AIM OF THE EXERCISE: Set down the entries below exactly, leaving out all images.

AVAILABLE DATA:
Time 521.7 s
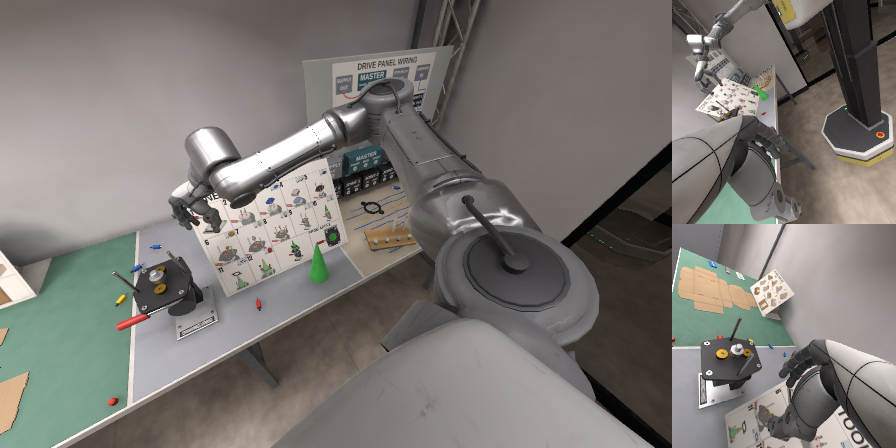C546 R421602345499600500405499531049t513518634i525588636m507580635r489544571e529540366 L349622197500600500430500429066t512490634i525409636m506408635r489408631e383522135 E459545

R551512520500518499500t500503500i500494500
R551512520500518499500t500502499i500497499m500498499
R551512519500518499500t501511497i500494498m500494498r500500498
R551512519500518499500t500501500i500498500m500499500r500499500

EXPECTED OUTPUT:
Time 521.7 s
C546 R421602345499600500405499531049t513518634i525588636m507580635r489544571e529540366 L349622197500600500430500429066t512490634i525409636m506408635r489408631e383522135 E459545

R551512520500518499500t500503500i500494500
R551512520500518499500t500502499i500497499m500498499
R551512519500518499500t501511497i500494498m500494498r500500498
R551512519500518499500t500501500i500498500m500499500r500499500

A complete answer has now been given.